そういう状況でスタートしたのなら、セックス観が多少歪んだとしても理解できなくはなかった。高等な魔術を使うことに関してはどうかと思わなくもないが、経験豊富なことについては俺がどうこう言える立場でもない。
「俺のこと、嫌いになりました?」
「そんなこと言ったら、俺はどうなる? 恋人を作りたくないくせにセックスだけはしたいからって、取っ替え引っ替えしてたんだ。俺だって最低だろう」
「ハイネさんの悪い噂は聞いたことないですよ」
「この容姿と、容姿に似合う言動を続けてきたからだよ。みんなそれに騙されているだけ」
そうだ、本当の俺を知ったうえで求めてくれていたわけじゃない。そういう意味では相手を騙していたわけだし、俺だって最低だ。
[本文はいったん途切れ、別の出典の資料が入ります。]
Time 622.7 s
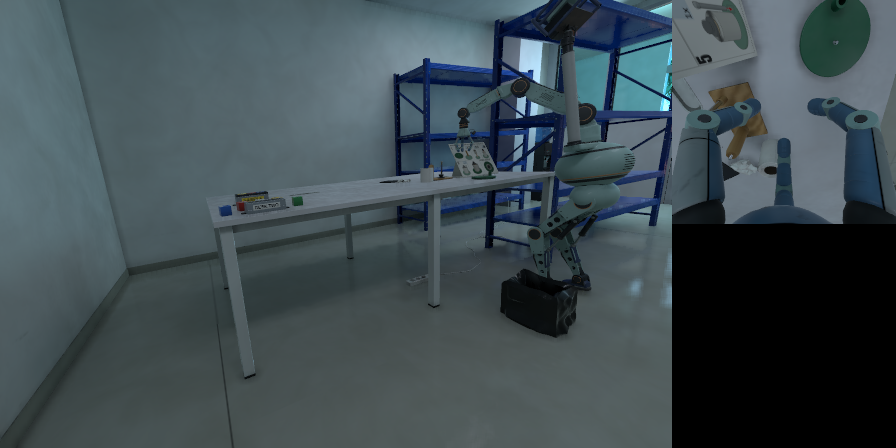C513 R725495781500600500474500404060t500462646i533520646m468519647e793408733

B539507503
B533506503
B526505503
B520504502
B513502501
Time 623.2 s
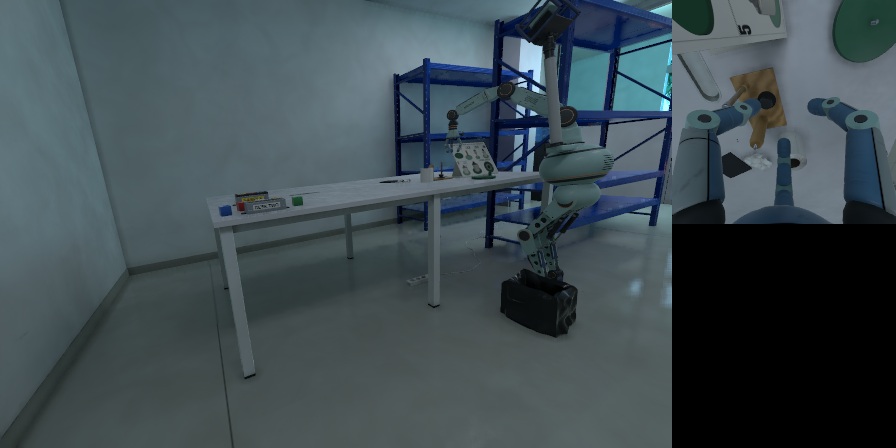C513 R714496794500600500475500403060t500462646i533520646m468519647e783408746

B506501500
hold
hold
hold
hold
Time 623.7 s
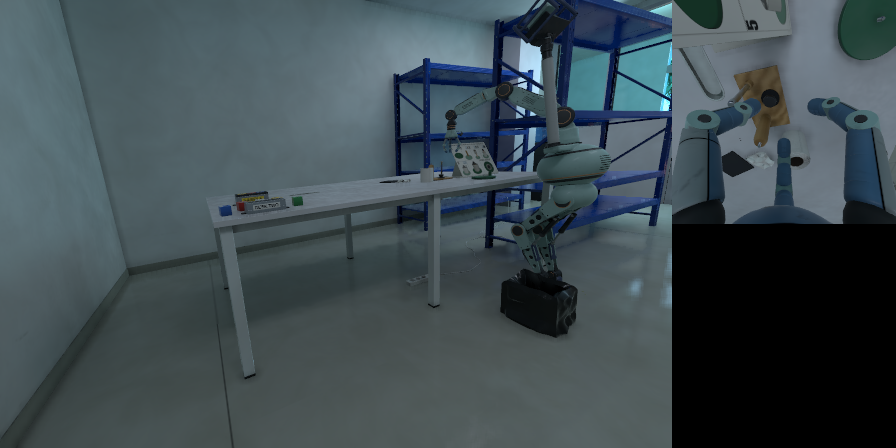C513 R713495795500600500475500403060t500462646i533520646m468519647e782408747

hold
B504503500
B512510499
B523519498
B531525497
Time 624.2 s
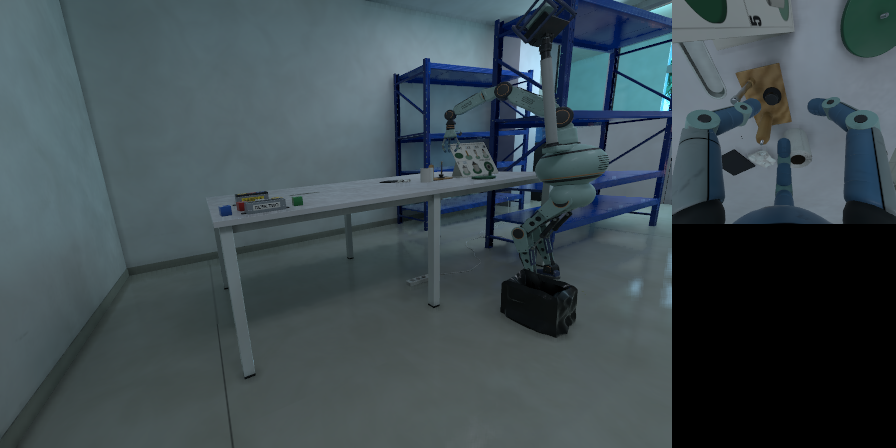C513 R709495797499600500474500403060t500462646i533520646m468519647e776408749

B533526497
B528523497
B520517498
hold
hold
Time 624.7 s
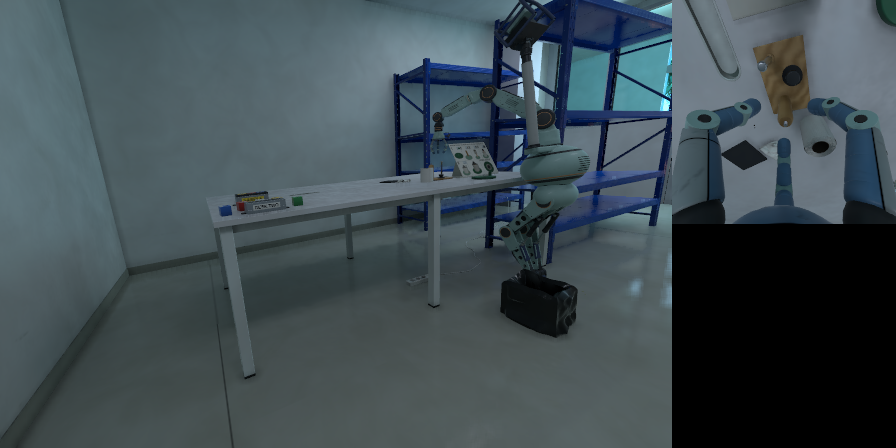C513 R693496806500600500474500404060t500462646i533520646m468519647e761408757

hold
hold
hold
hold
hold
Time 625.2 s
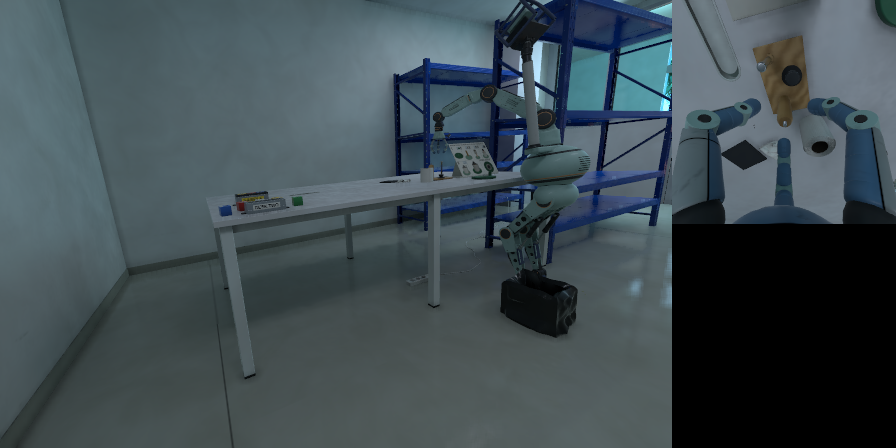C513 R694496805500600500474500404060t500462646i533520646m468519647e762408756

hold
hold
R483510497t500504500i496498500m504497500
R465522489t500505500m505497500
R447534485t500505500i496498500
「それじゃあ、ハイネさんがかわいいって誰も知らないってことですか?」
ニゲルのうれしそうな声に、何を言い出すんだと呆れてしまった。いまの話から、どうすればそういう言葉が出てくるんだ。
「かわいくなんて、ないから」
「かわいいですよ。でもそっか、誰もかわいいハイネさんを知らないんだ」
「だから、かわいくなんてない」
「えぇ? かわいいですよ?」
いくら否定しても満面の笑みで「かわいい」と言い続ける顔を見ていられなくて、視線を逸らした。
「かわいいハイネさんを俺しか知らないなんて、最高じゃないですか」
まだ言うかと視線を戻せば、いつの間にか目の前に整った顔が近づいていた。
「これからも、俺しか知らないかわいいハイネさんをいっぱい見たいです。もちろん、俺にしかできないセックスをして俺しか見られない姿もいっぱい見せてくださいね」
「おまえ、反省してないだろう」
「こんな俺でもいいって、ハイネさんが言ってくれたんですよ?」
「そこまで言ってな、……って、何して、……っ!」
薄い掛布の上から体を撫でられた直後、胸にビリビリとした痺れが走ってビクリと体が震えた。原因がわかったとしても、急に刺激に襲われれば驚いてしまう。思わずキッと睨んだ……が、そこにあったのはにやけた顔ではなく、穏やかな表情だった。
「ハイネさんがどうして恋人を作りたくなかったのか、どうして白手袋を目指すのをやめたのか、いつか教えてくださいね」
「……」
「大丈夫です、無理に聞き出そうなんて思ってませんから」
「……そんな、大した理由なんてない」
どちらかと言えば、いま聞いたニゲルの話と同じくらいくだらない内容だ。
「でも、言いたくないと思うくらいには、それなりの理由があるんでしょう?」
「……聞いても、おもしろくないよ」
「俺の話もおもしろくなかったですよね?」
「……」
おもしろくないと言うより、俺の話のほうが本当にどうしようもないことなんだ。きっと話せば呆れてしまうくらいに、そんな理由でと笑われてしまうくらいに。
そう思うと、大した話じゃないのにますます言いづらくなってしまう。
「俺、ハイネさんの気持ちも全部ほしいって言ったじゃないですか。だから嫌なことも全部吐き出して、心の中全部を俺にください」
「なに、言ってんだか」
「俺以外のことで頭と心を埋めてほしくないっていう我が儘です」
ニゲルの言葉と笑顔に胸が甘く疼いた。
もう二度と恋をしないなんて頑なに思っていたときには戻れない。こんなに俺を求めてくれるニゲルを手放したりはできない。
そう思うだけで心も体もジンジンと疼き始める。気持ちと一緒に体までもが熱くなって、……尻の間からトロリと流れ出したモノにまで感じてしまった。
「いつか、ね」
「はい、待ってます」
にこりと笑った爽やかな顔にもっと近づきたくて、力の入らない腕を精一杯動かして逞しい首に巻きつけた。